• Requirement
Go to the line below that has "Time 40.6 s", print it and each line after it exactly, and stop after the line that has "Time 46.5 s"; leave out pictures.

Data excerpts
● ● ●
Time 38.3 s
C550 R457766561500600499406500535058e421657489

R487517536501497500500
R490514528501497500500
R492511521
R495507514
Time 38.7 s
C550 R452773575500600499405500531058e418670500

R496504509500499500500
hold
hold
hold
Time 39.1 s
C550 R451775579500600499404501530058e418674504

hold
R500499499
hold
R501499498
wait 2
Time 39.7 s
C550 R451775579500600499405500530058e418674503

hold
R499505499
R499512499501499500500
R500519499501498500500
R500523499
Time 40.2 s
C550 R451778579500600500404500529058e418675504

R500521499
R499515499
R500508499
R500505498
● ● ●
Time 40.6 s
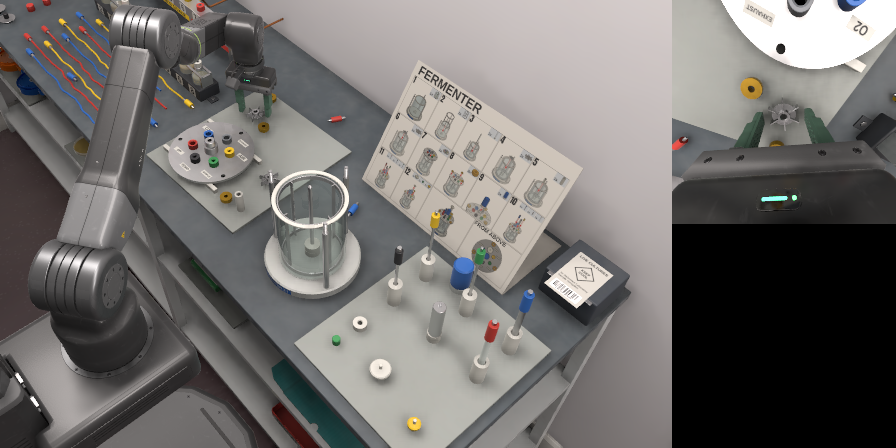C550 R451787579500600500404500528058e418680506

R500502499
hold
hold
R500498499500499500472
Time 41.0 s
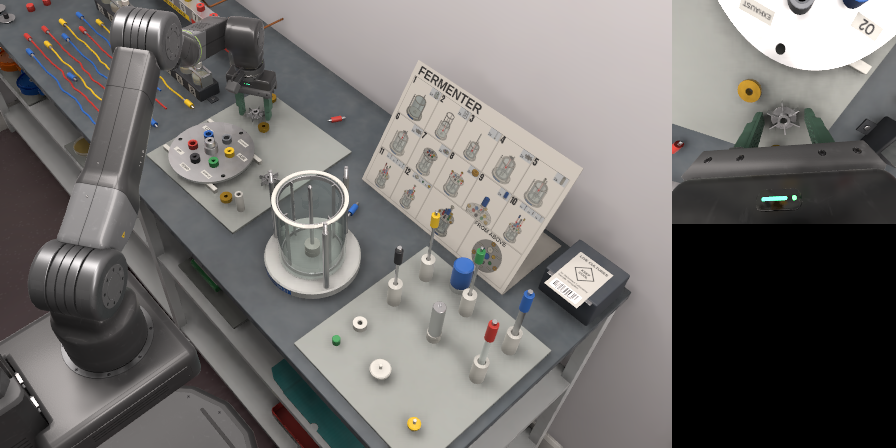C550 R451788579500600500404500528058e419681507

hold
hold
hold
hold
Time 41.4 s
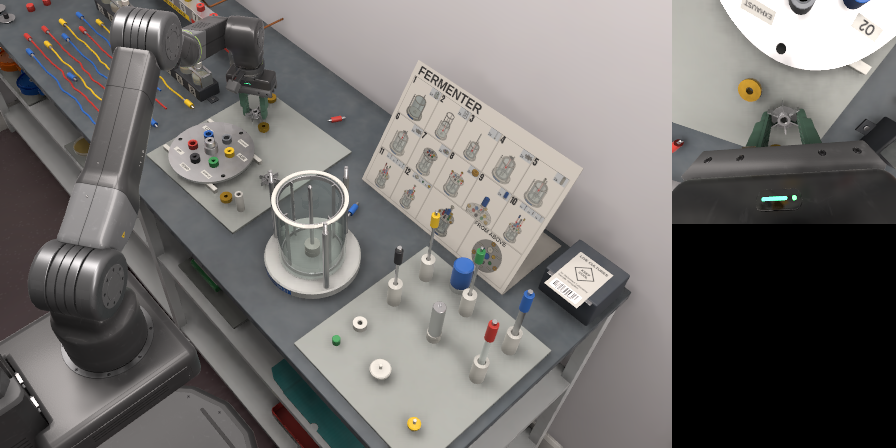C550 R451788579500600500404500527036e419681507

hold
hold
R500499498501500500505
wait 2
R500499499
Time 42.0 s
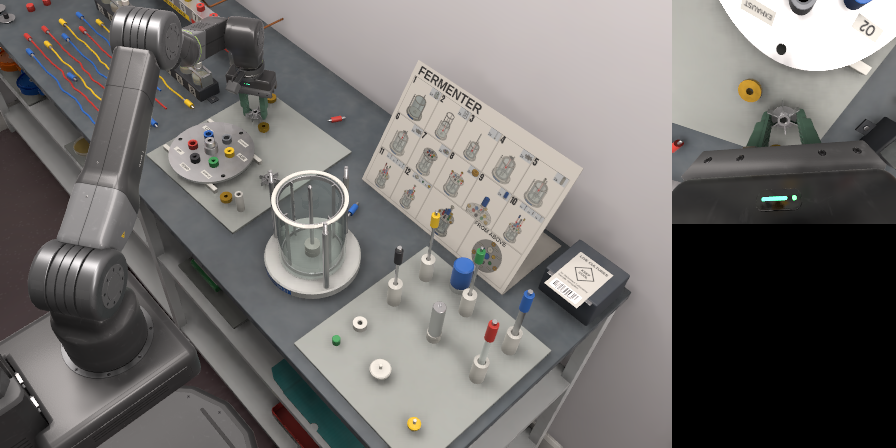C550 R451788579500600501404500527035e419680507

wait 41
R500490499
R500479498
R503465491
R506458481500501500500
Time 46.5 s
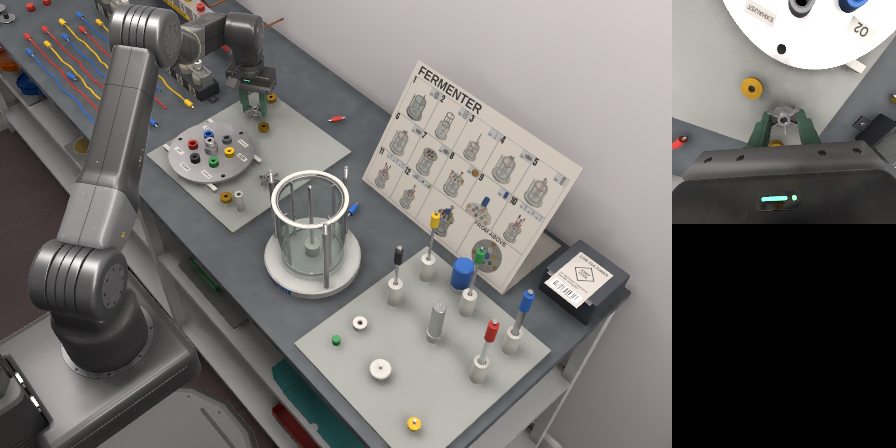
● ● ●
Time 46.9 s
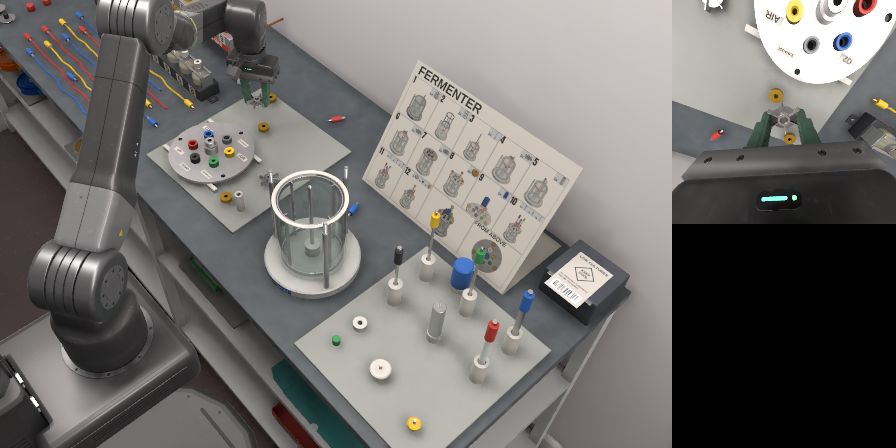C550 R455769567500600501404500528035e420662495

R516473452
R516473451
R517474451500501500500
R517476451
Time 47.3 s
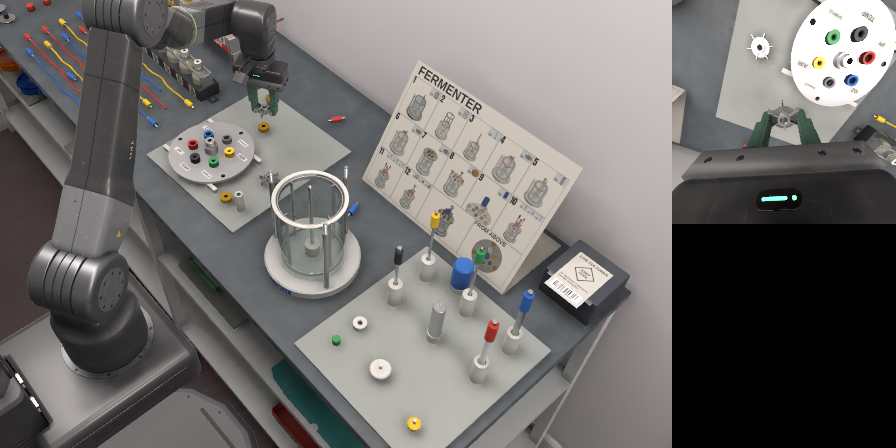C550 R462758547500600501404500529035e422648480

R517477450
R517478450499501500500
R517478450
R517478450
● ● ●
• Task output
Time 40.6 s
C550 R451787579500600500404500528058e418680506

R500502499
hold
hold
R500498499500499500472
Time 41.0 s
C550 R451788579500600500404500528058e419681507

hold
hold
hold
hold
Time 41.4 s
C550 R451788579500600500404500527036e419681507

hold
hold
R500499498501500500505
wait 2
R500499499
Time 42.0 s
C550 R451788579500600501404500527035e419680507

wait 41
R500490499
R500479498
R503465491
R506458481500501500500
Time 46.5 s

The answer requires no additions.